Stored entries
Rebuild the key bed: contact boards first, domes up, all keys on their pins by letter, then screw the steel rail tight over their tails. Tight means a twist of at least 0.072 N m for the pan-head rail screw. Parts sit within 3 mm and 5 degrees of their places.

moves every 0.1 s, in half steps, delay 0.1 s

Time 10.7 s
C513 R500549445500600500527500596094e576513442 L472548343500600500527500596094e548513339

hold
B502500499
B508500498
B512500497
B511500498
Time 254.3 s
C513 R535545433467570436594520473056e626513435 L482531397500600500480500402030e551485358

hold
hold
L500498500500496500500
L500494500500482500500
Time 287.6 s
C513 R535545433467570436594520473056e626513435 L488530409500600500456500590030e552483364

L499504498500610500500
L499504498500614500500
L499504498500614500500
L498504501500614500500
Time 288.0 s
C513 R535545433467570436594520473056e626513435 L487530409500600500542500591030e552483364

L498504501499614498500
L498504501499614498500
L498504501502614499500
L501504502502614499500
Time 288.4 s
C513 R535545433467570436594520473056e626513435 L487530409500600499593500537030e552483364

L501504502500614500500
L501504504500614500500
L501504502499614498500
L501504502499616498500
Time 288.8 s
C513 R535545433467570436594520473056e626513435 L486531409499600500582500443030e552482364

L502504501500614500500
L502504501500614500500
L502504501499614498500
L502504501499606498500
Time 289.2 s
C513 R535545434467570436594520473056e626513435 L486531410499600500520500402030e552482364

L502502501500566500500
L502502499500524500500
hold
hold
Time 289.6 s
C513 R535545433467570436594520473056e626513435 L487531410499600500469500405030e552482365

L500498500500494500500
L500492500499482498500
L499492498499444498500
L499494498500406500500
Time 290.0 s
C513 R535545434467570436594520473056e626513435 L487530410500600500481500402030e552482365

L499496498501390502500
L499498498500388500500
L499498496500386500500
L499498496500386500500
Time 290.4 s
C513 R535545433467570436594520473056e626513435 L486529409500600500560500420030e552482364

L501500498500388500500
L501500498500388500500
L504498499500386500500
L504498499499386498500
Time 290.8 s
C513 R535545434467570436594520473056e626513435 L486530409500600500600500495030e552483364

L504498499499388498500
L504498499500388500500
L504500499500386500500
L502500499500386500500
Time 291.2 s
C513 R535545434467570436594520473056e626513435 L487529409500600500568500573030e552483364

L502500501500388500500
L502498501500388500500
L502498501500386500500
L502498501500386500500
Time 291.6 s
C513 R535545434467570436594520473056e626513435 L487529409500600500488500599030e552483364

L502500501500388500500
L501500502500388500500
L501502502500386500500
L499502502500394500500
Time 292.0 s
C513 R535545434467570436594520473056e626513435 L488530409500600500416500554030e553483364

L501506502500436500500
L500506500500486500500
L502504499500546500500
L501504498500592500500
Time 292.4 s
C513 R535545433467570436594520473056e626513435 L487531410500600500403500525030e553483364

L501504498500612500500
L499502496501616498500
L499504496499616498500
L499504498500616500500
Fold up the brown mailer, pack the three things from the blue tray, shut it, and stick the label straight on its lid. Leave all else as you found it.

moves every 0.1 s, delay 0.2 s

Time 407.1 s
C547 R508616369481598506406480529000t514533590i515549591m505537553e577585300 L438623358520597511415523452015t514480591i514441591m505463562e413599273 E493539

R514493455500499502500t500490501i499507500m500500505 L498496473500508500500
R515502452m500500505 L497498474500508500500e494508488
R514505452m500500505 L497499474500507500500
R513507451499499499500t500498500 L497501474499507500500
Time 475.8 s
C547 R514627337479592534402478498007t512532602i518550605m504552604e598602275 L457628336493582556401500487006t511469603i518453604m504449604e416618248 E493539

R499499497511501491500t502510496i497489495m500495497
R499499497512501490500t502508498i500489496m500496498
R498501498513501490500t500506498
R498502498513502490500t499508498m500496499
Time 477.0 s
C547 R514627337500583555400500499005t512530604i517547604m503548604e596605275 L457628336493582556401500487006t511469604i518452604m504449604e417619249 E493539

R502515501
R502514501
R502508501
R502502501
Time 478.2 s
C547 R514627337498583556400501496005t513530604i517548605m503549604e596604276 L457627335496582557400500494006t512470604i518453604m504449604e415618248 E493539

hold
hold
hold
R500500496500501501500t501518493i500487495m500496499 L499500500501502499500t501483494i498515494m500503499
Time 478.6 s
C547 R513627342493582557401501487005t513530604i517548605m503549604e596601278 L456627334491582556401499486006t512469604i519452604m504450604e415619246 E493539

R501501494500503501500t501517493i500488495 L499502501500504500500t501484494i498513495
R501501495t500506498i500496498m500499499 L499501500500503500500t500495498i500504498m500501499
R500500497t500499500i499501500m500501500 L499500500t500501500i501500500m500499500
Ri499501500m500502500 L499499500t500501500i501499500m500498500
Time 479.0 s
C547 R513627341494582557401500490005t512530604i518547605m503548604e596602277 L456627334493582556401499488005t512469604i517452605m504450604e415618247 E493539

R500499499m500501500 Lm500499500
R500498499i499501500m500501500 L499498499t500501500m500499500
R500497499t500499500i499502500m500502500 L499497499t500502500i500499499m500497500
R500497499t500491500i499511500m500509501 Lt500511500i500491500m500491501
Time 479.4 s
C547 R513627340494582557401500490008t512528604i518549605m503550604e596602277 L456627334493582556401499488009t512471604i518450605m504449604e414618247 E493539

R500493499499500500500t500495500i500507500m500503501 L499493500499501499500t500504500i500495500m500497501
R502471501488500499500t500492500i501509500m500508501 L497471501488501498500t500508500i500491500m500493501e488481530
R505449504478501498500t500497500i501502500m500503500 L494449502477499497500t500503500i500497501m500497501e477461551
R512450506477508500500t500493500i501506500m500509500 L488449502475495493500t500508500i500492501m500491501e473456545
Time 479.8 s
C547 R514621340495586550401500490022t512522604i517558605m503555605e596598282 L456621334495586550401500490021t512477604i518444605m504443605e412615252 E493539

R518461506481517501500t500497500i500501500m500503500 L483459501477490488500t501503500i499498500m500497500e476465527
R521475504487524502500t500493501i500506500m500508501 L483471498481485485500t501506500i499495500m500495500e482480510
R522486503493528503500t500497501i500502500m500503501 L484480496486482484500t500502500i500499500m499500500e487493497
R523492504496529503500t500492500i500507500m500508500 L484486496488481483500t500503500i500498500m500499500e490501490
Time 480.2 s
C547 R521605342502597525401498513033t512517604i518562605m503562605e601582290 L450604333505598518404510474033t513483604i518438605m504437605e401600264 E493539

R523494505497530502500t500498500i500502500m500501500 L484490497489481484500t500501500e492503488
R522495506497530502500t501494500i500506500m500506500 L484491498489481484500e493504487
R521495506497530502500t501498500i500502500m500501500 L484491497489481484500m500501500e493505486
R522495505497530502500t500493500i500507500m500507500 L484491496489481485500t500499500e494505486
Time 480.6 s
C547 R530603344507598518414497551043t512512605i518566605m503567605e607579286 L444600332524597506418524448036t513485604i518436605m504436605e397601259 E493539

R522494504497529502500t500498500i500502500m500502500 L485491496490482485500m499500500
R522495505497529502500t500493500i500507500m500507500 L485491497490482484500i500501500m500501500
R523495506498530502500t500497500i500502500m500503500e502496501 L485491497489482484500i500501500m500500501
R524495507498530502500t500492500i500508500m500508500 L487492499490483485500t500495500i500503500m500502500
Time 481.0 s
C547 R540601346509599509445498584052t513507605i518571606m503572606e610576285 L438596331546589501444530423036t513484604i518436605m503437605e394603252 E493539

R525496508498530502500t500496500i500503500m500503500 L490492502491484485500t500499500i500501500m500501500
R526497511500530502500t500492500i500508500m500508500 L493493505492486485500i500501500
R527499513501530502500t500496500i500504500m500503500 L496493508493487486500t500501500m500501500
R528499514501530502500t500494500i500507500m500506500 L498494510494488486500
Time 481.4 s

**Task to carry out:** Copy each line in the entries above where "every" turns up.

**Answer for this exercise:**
moves every 0.1 s, in half steps, delay 0.1 s
moves every 0.1 s, delay 0.2 s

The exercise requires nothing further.